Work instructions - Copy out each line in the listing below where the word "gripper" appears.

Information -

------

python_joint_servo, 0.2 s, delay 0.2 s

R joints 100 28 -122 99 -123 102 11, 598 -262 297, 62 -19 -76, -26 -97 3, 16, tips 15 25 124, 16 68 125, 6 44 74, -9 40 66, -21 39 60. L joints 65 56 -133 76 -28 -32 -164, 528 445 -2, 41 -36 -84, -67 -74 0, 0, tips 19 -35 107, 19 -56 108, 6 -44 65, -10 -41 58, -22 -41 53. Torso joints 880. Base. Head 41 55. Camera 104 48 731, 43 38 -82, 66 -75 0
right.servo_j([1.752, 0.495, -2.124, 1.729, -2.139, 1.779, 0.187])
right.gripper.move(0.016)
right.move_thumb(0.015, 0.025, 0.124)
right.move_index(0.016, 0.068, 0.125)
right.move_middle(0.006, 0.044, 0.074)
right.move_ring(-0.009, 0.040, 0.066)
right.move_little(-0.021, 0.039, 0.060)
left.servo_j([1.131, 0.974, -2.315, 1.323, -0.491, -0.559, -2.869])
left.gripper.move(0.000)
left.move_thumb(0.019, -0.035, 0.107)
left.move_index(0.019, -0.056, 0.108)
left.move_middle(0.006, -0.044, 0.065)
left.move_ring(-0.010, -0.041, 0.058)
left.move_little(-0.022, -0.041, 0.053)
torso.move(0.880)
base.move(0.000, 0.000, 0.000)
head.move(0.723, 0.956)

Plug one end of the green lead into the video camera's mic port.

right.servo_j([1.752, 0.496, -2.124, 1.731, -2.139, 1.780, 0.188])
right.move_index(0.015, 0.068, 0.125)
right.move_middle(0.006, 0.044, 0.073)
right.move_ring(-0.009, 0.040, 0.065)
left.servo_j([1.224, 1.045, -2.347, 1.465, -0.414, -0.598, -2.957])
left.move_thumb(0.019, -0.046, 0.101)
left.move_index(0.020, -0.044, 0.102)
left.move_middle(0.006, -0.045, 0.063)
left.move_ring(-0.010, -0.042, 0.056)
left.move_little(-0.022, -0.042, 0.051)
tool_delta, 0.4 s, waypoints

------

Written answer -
right.gripper.move(0.016)
left.gripper.move(0.000)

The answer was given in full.